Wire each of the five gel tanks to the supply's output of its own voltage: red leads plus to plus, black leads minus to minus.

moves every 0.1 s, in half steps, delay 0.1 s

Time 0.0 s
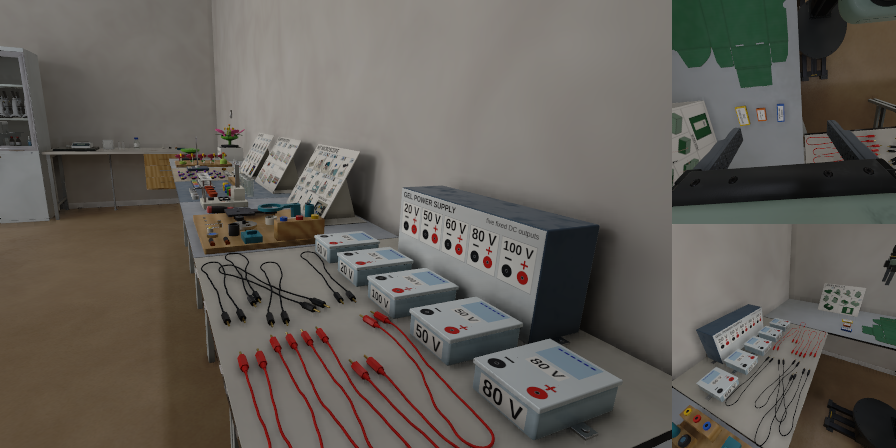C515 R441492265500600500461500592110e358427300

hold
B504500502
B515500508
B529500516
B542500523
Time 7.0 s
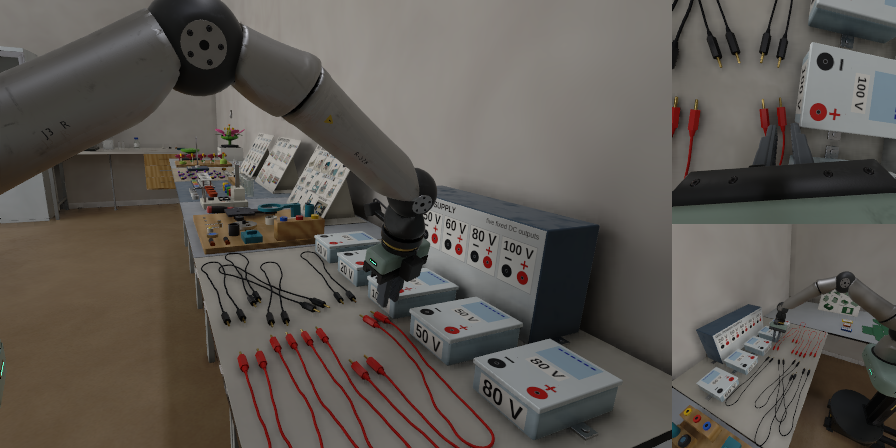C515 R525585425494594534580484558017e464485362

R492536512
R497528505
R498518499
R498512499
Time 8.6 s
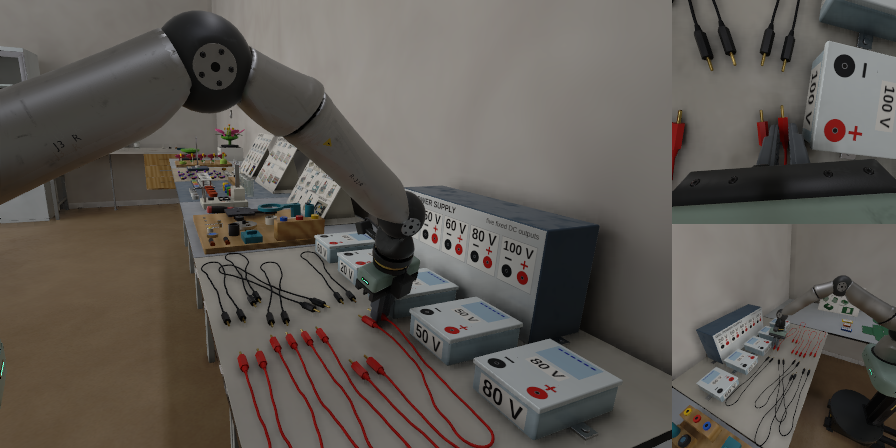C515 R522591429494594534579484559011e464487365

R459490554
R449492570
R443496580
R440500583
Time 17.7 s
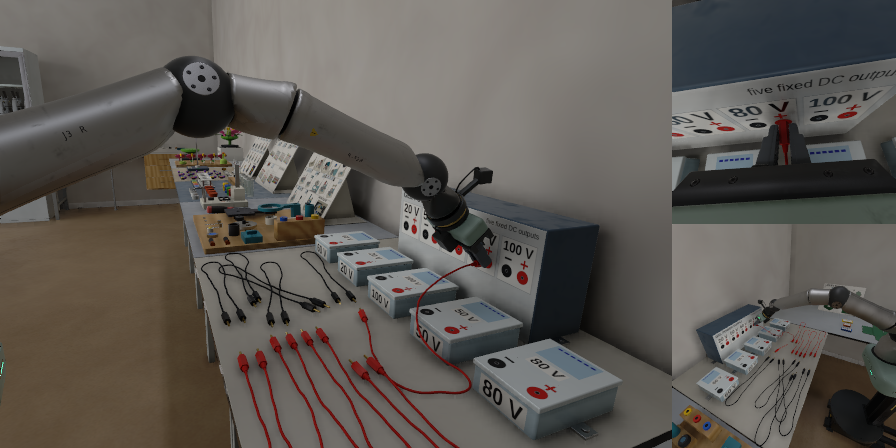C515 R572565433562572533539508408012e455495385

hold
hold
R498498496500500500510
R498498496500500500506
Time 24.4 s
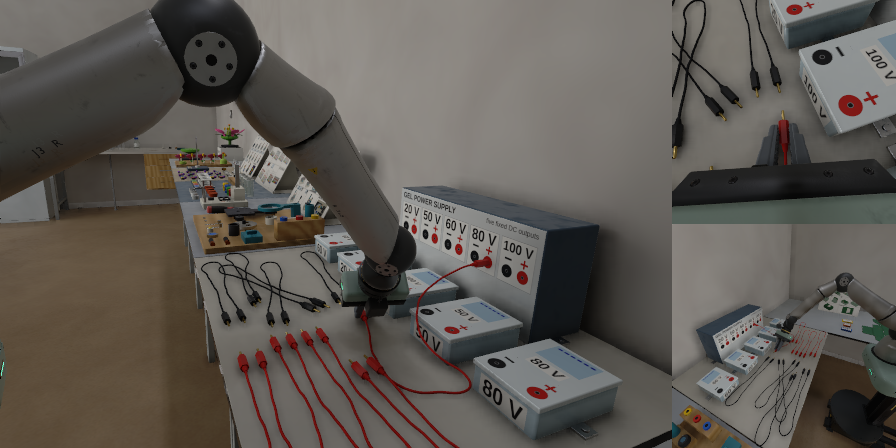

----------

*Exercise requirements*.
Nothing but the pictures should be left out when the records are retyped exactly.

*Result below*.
Wire each of the five gel tanks to the supply's output of its own voltage: red leads plus to plus, black leads minus to minus.

moves every 0.1 s, in half steps, delay 0.1 s

Time 0.0 s
C515 R441492265500600500461500592110e358427300

hold
B504500502
B515500508
B529500516
B542500523
Time 7.0 s
C515 R525585425494594534580484558017e464485362

R492536512
R497528505
R498518499
R498512499
Time 8.6 s
C515 R522591429494594534579484559011e464487365

R459490554
R449492570
R443496580
R440500583
Time 17.7 s
C515 R572565433562572533539508408012e455495385

hold
hold
R498498496500500500510
R498498496500500500506
Time 24.4 s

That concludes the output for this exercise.